Broadcom Inc. and Meta Platforms Inc. officially announced an extension of their strategic partnership on April 22, 2026, to develop the industry’s first 2-nanometer (2nm) artificial intelligence compute accelerator. This collaboration marks a significant technical milestone in custom silicon production, as Meta transitions its infrastructure to support increasingly complex generative AI models and large-scale recommendation systems. The new 2nm AI chip is designed to provide a substantial increase in transistor density and energy efficiency compared to current 3nm and 5nm solutions.

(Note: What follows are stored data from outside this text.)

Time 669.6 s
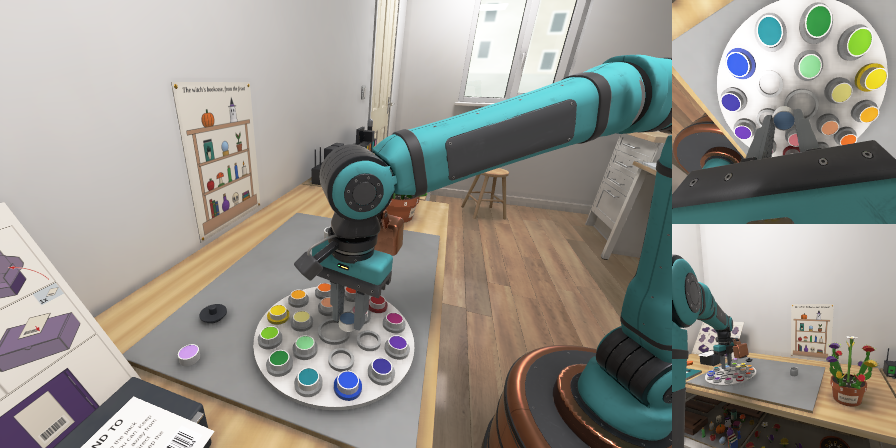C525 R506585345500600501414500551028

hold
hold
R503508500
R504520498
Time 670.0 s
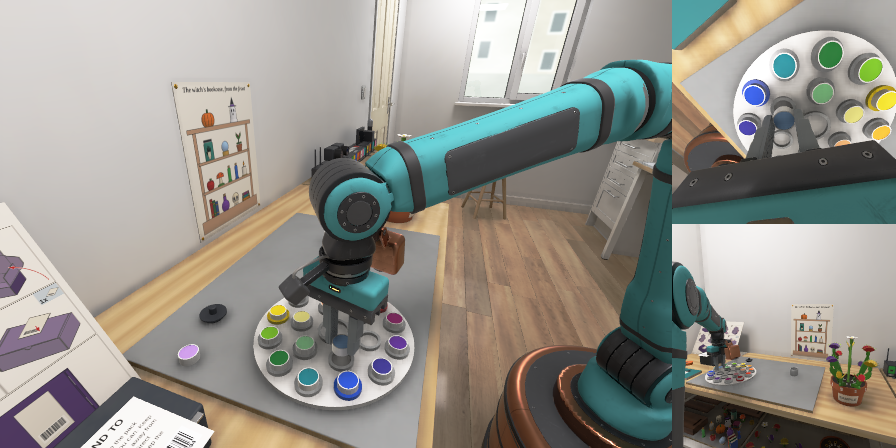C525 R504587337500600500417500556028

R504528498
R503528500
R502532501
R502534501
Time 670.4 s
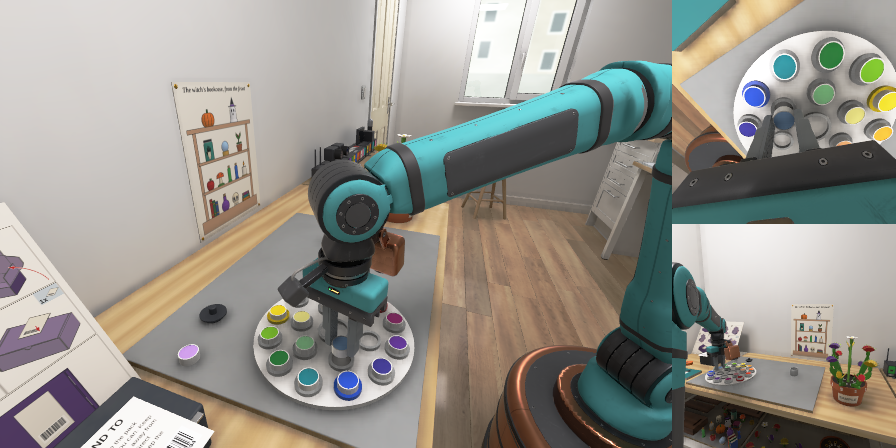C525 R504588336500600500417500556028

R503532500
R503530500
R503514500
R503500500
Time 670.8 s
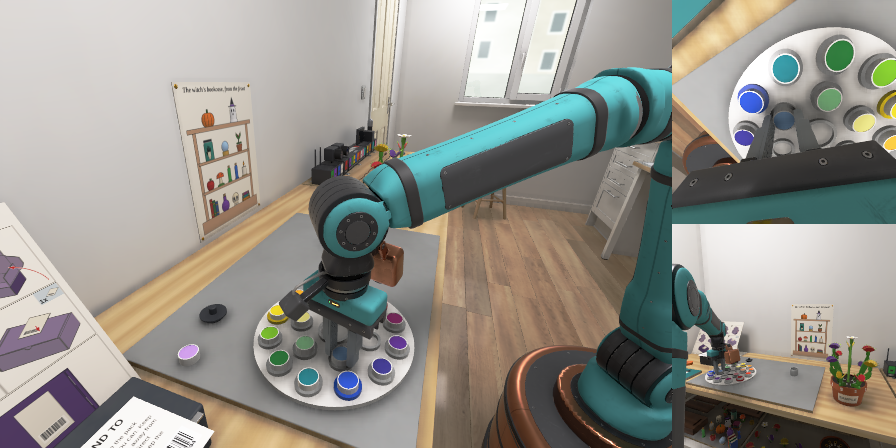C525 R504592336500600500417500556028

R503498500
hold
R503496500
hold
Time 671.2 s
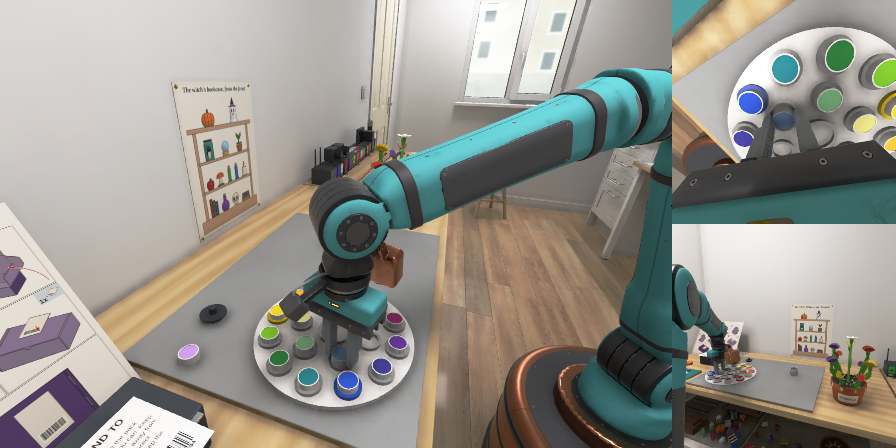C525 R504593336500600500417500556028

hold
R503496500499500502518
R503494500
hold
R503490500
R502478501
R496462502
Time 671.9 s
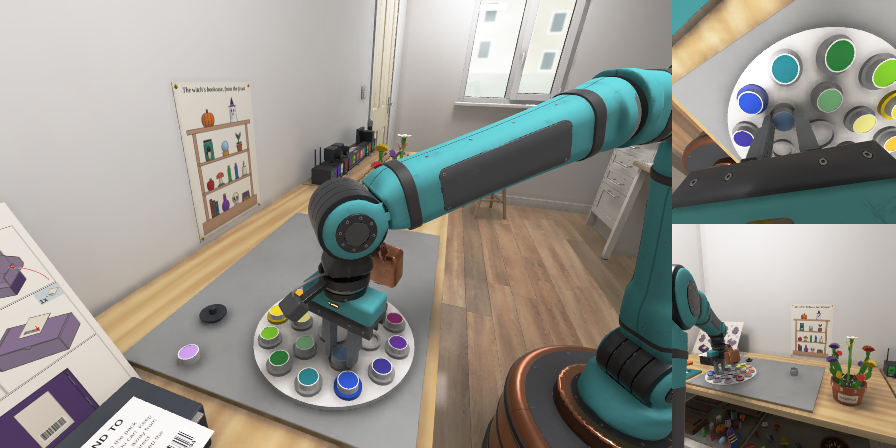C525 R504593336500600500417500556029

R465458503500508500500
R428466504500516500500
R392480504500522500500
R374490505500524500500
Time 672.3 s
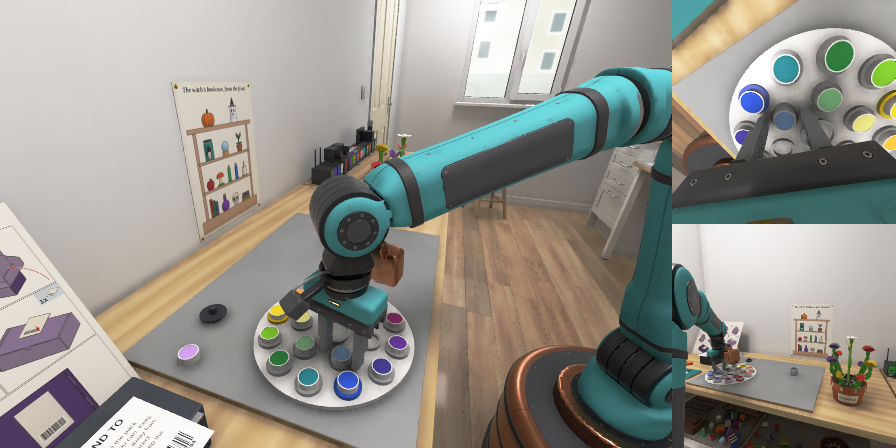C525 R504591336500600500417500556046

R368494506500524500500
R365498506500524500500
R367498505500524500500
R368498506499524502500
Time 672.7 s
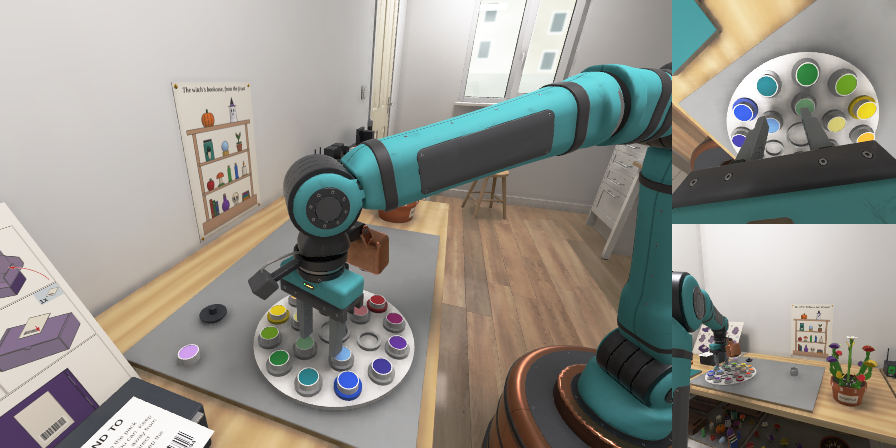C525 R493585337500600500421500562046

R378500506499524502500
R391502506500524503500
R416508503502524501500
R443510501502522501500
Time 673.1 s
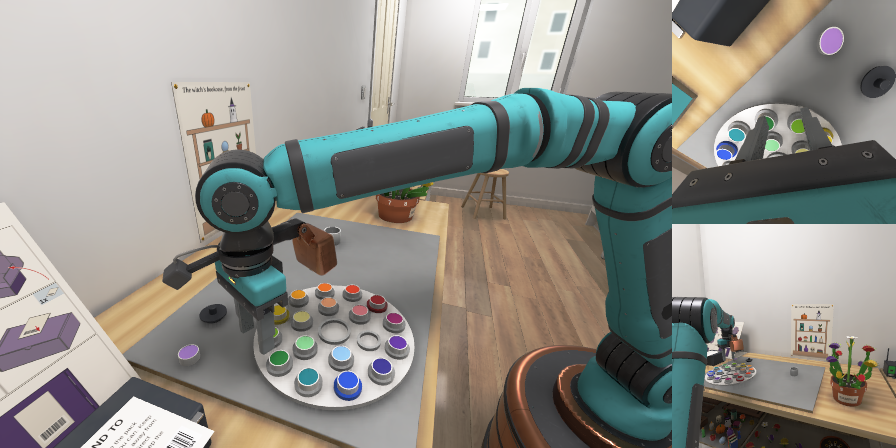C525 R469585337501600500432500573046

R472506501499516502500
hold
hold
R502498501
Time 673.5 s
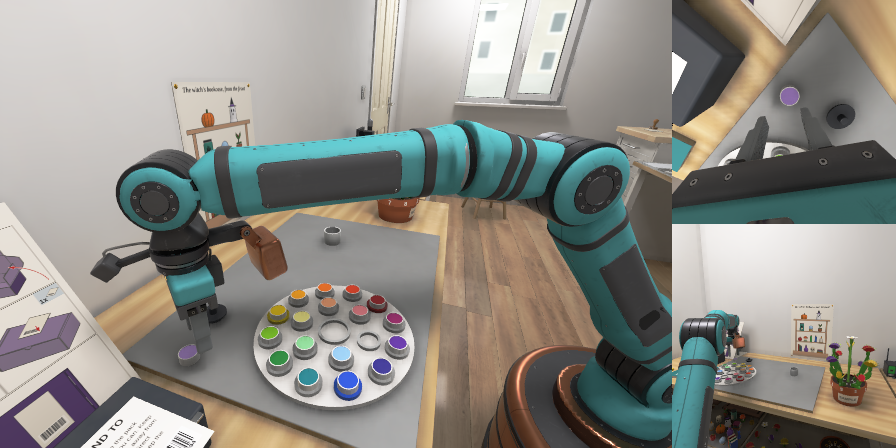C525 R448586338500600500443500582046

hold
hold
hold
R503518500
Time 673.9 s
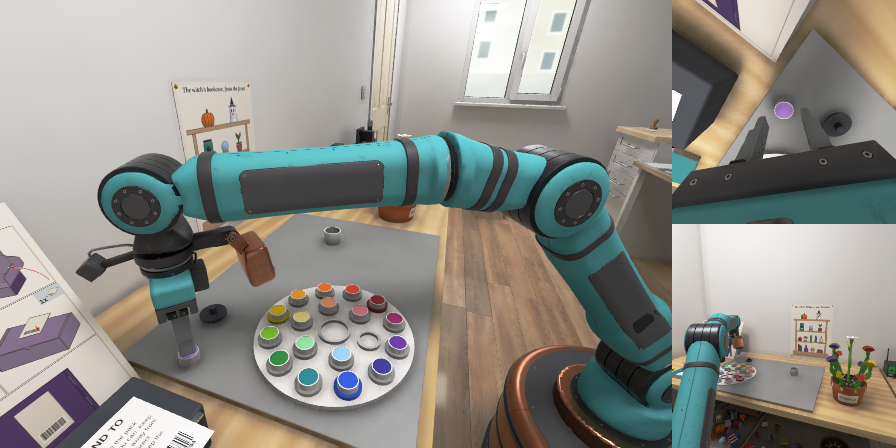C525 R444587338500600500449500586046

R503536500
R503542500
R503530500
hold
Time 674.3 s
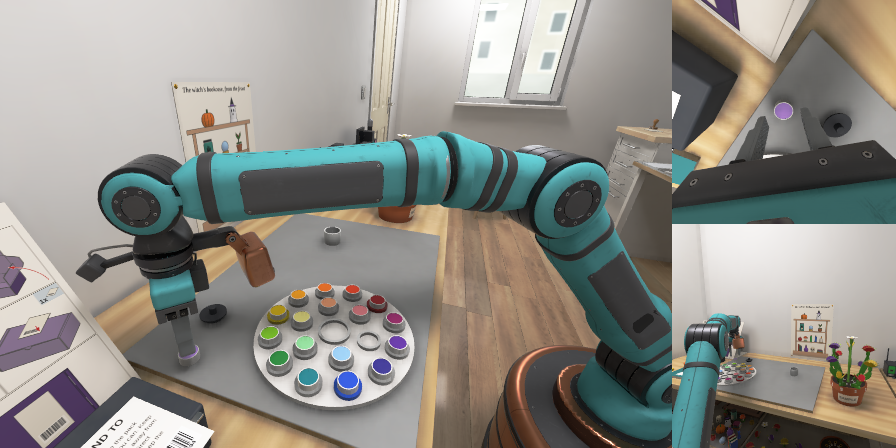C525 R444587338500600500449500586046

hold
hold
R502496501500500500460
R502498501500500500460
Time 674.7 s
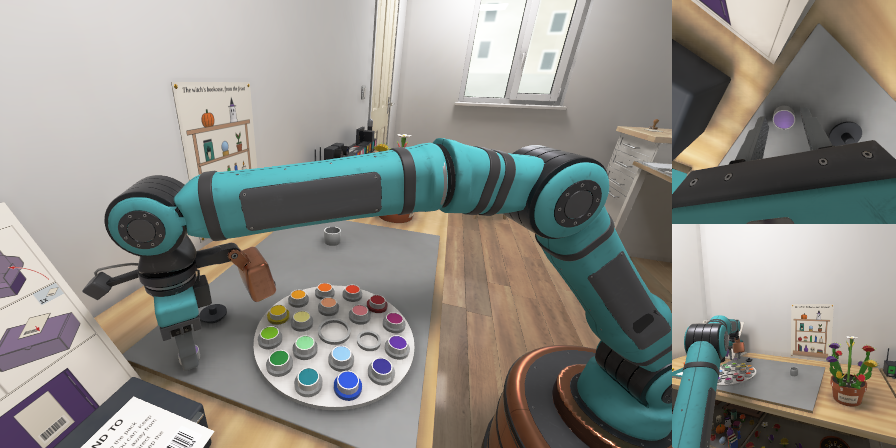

The partnership leverages Broadcom’s established custom application-specific integrated circuit (ASIC) platform and its intellectual property portfolio in high-speed interconnects and memory interfaces. According to technical specifications released by Broadcom, the 2nm accelerator will utilize advanced gate-all-around (GAA) transistor architecture. This design is expected to deliver a 15% performance boost at the same power level or a 30% reduction in power consumption at the same speed when compared to the previous 3nm generation. The chip will also integrate next-generation High Bandwidth Memory (HBM) and Broadcom’s proprietary PCIe Gen7 and 1.6T Ethernet interconnect technologies to facilitate rapid data transfer across Meta’s massive GPU clusters.

Meta’s decision to co-develop 2nm silicon with Broadcom follows the successful deployment of earlier iterations of the Meta Training and Inference Accelerator (MTIA). By moving to the 2nm node, Meta aims to optimize its hardware-software stack for its latest Llama series models. The custom silicon is specifically architected to handle the specific compute requirements of Meta’s ranking and recommendation algorithms, which drive engagement across its social media platforms, as well as the intensive training needs of its multimodal AI initiatives.

Broadcom’s President of the Semiconductor Solutions Group, Charlie Kawwas, stated that the 2nm project represents the pinnacle of the company’s co-design capabilities. He noted that the integration of Broadcom’s high-speed SerDes and optical interconnects within the 2nm package is essential for overcoming the memory wall and power wall currently facing data center operators. Meta’s Vice President of Infrastructure, Alexis Black Bjorlin, confirmed that the first silicon samples are expected to undergo testing by late 2026, with full-scale deployment in Meta’s global data center network slated for 2027.

This announcement solidifies Broadcom’s position as a primary provider of custom AI silicon for hyperscale cloud providers. Meta remains one of Broadcom’s largest customers in the ASIC space, alongside other major technology firms. The 2nm project will be manufactured using advanced lithography processes, with Broadcom managing the physical design, tooling, and supply chain logistics, while Meta provides the architectural requirements and software integration layers.